Dadan stepped once to the left — just once — and in that moment, the incoming boulders missed her entirely, slamming into the ground and raising a cloud of dust.

The audience gasped. Was it a fluke?

No. She'd anticipated the angle — moved before the rocks had even crested.

Drake's eyes narrowed.

"Body Slam, Onix!"

The serpent lunged from above — a wave of stone mass bearing down.

But Dadan ducked, dropped to all fours, and slid beneath Onix like a boulder under a bridge. Her shoulder grazed stone, but she pivoted, planted her feet, and brought her full strength upward.

"Brick Break!"

A concussive boom echoed across the field as Dadan's fist slammed into Onix's underbelly — not shattering, but cracking a segment. Onix reeled, body flailing in the air as it scrambled to stabilize.

The crowd gasped.

"That Brick Break wasn't just super effective—it was precise!"

Drake raised a brow.

Onix pulled back and circled Dadan, this time warier.

Drake gestured.

"Dig, then Iron Tail!"

The massive serpent dove underground with a rumble.

Theo still said nothing.
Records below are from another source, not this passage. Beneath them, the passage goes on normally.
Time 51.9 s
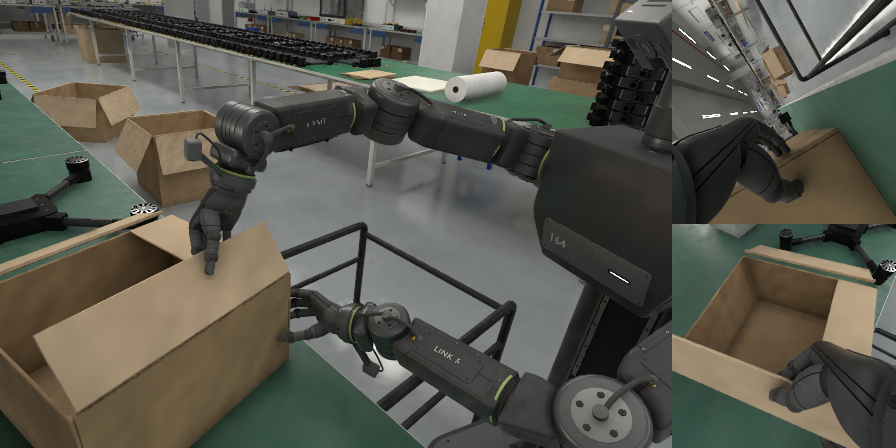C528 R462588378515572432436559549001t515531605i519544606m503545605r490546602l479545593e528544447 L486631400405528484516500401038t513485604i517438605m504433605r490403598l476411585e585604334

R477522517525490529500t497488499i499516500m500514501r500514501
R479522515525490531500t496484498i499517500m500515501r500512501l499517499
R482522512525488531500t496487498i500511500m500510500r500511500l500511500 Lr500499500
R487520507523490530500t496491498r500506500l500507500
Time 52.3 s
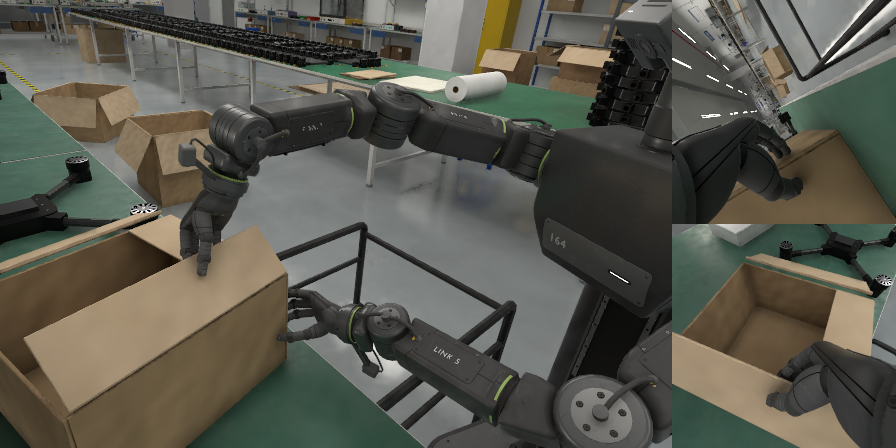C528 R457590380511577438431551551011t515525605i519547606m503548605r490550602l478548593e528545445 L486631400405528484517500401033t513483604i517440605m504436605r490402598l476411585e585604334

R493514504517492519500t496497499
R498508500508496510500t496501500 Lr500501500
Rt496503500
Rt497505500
He just rolled his neck.

Dadan's eyes flicked across the field. The baby in her pouch closed its eyes.

Silence.

Then — CRACK — Onix burst from the ground like a missile, tail glowing white-hot, aiming to slam her in the back.

But Dadan twisted mid-leap and caught the Iron Tail — grabbed the stone limb with both hands and let the momentum swing her backward.

"Seismic Toss?!" one commentator yelled.

With a low grunt and ground-cracking strength, Dadan hurled Onix — hurled — the entire thirty-foot serpent over her shoulder and smashed it into the ground behind her.

A shockwave rolled through the stadium. Onix's eyes went wide. Its segments lay scattered, disconnected. It didn't rise.

The referee raised his hand.

"Onix is unable to battle! Kangaskhan wins this round!"

The crowd, stunned into silence for a moment, erupted into raucous cheers.

Not flashy. Not gimmicky.

Just strength. Precision. Experience.

Dadan calmly walked back toward Theo, chest rising and falling. She dusted off one fist.

The baby in her pouch stretched and yawned.

Drake exhaled, clearly impressed.

"Alright. That's one mom you don't mess with."

He smirked.

"Guess I should've brought a bigger rock."

"She's built like a mountain."


Matchup: Nunnally (Swampert) vs. Electabuzz

The dust was still settling from Dadan's seismic finish against Onix. Cracks webbed through the battlefield. The scent of scorched dust and sweat hung in the air.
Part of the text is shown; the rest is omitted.